Ergueu-se da cadeira e pensou: Ai é? Não consigo escrever?
Preparou uma salada de rúcula com queijo parmesão ralado e vinagre balsâmico, que colocou junto a duas fatias de salmão fumado temperadas com pimenta preta, um pouco de salsa e cebola picadas e sumo de limão. Com um esgar desafiador para consigo mesma serviu-se de dois copos generosos de sangria e bebeu-os com alguma sofreguidão, na esperança de entornar a prosa fértil sugada do seu espírito através dos efeitos do álcool. Para surpresa sua, as palavras surgiram sem dificuldade e, ao chegar ao ponto final do seu texto, a mulher olhou assustada para o copo vazio e disse-lhe
Contigo não há mais conversas. Julgas que chegas aqui, sem mais nem menos, e me arrancas aquilo que quero dizer? EU é que escrevo, não és tu!
Se não fosse capaz de entornar as palavras, ao menos que as fosse dispondo, uma a uma, morosamente. Uma prosa tecida ponto a ponto, sóbria, de passos seguros, para que não perdesse o controlo da sua própria história.

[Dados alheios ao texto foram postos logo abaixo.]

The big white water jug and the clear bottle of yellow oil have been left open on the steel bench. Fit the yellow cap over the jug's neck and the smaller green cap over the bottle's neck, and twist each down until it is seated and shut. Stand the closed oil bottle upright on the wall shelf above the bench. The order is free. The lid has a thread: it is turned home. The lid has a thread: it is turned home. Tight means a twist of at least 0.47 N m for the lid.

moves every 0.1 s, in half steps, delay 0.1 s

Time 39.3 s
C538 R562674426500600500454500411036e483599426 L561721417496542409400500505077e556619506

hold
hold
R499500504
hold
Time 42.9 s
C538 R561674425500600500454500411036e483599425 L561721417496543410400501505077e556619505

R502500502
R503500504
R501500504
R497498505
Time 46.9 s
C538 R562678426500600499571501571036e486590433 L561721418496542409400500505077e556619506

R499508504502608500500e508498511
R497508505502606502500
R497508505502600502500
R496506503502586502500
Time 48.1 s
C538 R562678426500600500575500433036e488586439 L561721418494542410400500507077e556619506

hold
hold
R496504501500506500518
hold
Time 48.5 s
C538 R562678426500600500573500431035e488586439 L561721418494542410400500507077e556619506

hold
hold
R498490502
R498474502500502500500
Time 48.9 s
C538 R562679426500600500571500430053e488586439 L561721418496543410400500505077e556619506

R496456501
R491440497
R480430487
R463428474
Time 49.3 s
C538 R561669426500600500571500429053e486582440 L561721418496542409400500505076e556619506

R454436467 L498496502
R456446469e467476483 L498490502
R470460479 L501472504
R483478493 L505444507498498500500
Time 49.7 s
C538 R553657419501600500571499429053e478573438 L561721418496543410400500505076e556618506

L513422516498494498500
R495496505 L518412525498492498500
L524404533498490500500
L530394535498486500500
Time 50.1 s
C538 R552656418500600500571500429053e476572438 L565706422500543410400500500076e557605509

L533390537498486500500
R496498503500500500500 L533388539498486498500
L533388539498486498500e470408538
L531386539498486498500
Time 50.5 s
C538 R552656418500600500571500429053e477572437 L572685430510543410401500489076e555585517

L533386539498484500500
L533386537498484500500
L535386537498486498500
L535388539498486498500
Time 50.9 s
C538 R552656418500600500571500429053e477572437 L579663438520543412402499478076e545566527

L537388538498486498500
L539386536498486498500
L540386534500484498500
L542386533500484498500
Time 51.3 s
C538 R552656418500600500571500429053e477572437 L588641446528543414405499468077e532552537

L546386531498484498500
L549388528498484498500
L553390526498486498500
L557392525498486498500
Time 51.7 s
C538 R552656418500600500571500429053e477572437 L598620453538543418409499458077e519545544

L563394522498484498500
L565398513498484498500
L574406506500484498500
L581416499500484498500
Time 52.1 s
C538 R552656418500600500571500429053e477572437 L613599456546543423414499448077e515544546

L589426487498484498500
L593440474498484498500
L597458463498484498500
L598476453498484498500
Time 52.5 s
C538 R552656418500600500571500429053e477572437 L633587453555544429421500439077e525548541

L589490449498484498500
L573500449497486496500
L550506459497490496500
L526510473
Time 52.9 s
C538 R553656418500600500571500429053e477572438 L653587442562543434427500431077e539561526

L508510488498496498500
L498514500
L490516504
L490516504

Deitou-se, fechou os olhos e, teimosa, desperdiçou o artifício fácil. A arrogância da sua preguiça. E quando se cansou de navegar através de ondas feitas do sumo cálido e morno das amoras, dos mirtilos, morangos e framboesas, adormeceu. Certa de que o sabor das bagas seria suficiente para tecer sozinha o seu manto silvestre.